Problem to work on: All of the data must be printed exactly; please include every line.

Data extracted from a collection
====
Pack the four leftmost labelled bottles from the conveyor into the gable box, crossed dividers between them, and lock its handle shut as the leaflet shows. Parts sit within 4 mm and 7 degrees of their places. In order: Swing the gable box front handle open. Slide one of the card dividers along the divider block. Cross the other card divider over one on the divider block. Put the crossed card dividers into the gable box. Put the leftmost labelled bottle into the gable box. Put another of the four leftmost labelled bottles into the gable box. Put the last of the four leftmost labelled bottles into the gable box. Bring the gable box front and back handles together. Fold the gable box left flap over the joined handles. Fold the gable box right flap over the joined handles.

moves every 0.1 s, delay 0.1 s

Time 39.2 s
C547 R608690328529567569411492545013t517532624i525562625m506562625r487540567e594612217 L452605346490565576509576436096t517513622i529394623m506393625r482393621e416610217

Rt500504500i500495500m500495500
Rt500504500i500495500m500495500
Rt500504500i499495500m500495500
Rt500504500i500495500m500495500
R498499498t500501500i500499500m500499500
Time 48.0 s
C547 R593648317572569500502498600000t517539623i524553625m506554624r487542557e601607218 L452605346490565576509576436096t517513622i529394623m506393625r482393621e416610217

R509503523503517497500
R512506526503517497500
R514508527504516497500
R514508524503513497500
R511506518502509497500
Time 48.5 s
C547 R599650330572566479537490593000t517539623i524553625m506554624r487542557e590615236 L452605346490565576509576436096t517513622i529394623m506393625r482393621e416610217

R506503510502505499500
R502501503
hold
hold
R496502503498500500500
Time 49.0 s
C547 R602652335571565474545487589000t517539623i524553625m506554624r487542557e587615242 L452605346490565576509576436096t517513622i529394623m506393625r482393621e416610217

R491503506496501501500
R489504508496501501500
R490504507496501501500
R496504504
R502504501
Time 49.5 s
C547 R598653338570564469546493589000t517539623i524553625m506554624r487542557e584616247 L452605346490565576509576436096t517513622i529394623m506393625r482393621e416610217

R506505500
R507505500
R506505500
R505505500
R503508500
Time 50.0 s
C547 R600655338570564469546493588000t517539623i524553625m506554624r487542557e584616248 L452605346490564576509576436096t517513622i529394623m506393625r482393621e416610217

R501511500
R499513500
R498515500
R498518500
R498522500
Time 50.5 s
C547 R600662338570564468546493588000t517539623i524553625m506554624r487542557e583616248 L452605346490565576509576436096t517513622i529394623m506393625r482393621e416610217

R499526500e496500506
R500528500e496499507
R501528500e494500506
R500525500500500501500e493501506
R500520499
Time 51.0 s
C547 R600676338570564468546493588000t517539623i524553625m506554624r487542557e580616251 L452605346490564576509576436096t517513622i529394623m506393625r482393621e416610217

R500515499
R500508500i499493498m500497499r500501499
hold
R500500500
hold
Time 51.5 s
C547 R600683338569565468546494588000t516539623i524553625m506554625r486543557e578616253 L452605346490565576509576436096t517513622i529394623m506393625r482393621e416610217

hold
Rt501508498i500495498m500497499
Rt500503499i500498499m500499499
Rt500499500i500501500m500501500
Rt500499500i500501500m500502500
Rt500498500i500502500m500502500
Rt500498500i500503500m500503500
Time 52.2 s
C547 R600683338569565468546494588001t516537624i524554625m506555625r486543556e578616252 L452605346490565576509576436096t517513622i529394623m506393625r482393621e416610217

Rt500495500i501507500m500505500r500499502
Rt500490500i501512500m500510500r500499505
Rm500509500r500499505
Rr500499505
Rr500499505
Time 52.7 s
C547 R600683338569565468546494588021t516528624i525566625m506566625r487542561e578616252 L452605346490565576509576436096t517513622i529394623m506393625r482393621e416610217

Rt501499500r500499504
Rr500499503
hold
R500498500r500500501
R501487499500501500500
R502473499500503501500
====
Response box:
Pack the four leftmost labelled bottles from the conveyor into the gable box, crossed dividers between them, and lock its handle shut as the leaflet shows. Parts sit within 4 mm and 7 degrees of their places. In order: Swing the gable box front handle open. Slide one of the card dividers along the divider block. Cross the other card divider over one on the divider block. Put the crossed card dividers into the gable box. Put the leftmost labelled bottle into the gable box. Put another of the four leftmost labelled bottles into the gable box. Put the last of the four leftmost labelled bottles into the gable box. Bring the gable box front and back handles together. Fold the gable box left flap over the joined handles. Fold the gable box right flap over the joined handles.

moves every 0.1 s, delay 0.1 s

Time 39.2 s
C547 R608690328529567569411492545013t517532624i525562625m506562625r487540567e594612217 L452605346490565576509576436096t517513622i529394623m506393625r482393621e416610217

Rt500504500i500495500m500495500
Rt500504500i500495500m500495500
Rt500504500i499495500m500495500
Rt500504500i500495500m500495500
R498499498t500501500i500499500m500499500
Time 48.0 s
C547 R593648317572569500502498600000t517539623i524553625m506554624r487542557e601607218 L452605346490565576509576436096t517513622i529394623m506393625r482393621e416610217

R509503523503517497500
R512506526503517497500
R514508527504516497500
R514508524503513497500
R511506518502509497500
Time 48.5 s
C547 R599650330572566479537490593000t517539623i524553625m506554624r487542557e590615236 L452605346490565576509576436096t517513622i529394623m506393625r482393621e416610217

R506503510502505499500
R502501503
hold
hold
R496502503498500500500
Time 49.0 s
C547 R602652335571565474545487589000t517539623i524553625m506554624r487542557e587615242 L452605346490565576509576436096t517513622i529394623m506393625r482393621e416610217

R491503506496501501500
R489504508496501501500
R490504507496501501500
R496504504
R502504501
Time 49.5 s
C547 R598653338570564469546493589000t517539623i524553625m506554624r487542557e584616247 L452605346490565576509576436096t517513622i529394623m506393625r482393621e416610217

R506505500
R507505500
R506505500
R505505500
R503508500
Time 50.0 s
C547 R600655338570564469546493588000t517539623i524553625m506554624r487542557e584616248 L452605346490564576509576436096t517513622i529394623m506393625r482393621e416610217

R501511500
R499513500
R498515500
R498518500
R498522500
Time 50.5 s
C547 R600662338570564468546493588000t517539623i524553625m506554624r487542557e583616248 L452605346490565576509576436096t517513622i529394623m506393625r482393621e416610217

R499526500e496500506
R500528500e496499507
R501528500e494500506
R500525500500500501500e493501506
R500520499
Time 51.0 s
C547 R600676338570564468546493588000t517539623i524553625m506554624r487542557e580616251 L452605346490564576509576436096t517513622i529394623m506393625r482393621e416610217

R500515499
R500508500i499493498m500497499r500501499
hold
R500500500
hold
Time 51.5 s
C547 R600683338569565468546494588000t516539623i524553625m506554625r486543557e578616253 L452605346490565576509576436096t517513622i529394623m506393625r482393621e416610217

hold
Rt501508498i500495498m500497499
Rt500503499i500498499m500499499
Rt500499500i500501500m500501500
Rt500499500i500501500m500502500
Rt500498500i500502500m500502500
Rt500498500i500503500m500503500
Time 52.2 s
C547 R600683338569565468546494588001t516537624i524554625m506555625r486543556e578616252 L452605346490565576509576436096t517513622i529394623m506393625r482393621e416610217

Rt500495500i501507500m500505500r500499502
Rt500490500i501512500m500510500r500499505
Rm500509500r500499505
Rr500499505
Rr500499505
Time 52.7 s
C547 R600683338569565468546494588021t516528624i525566625m506566625r487542561e578616252 L452605346490565576509576436096t517513622i529394623m506393625r482393621e416610217

Rt501499500r500499504
Rr500499503
hold
R500498500r500500501
R501487499500501500500
R502473499500503501500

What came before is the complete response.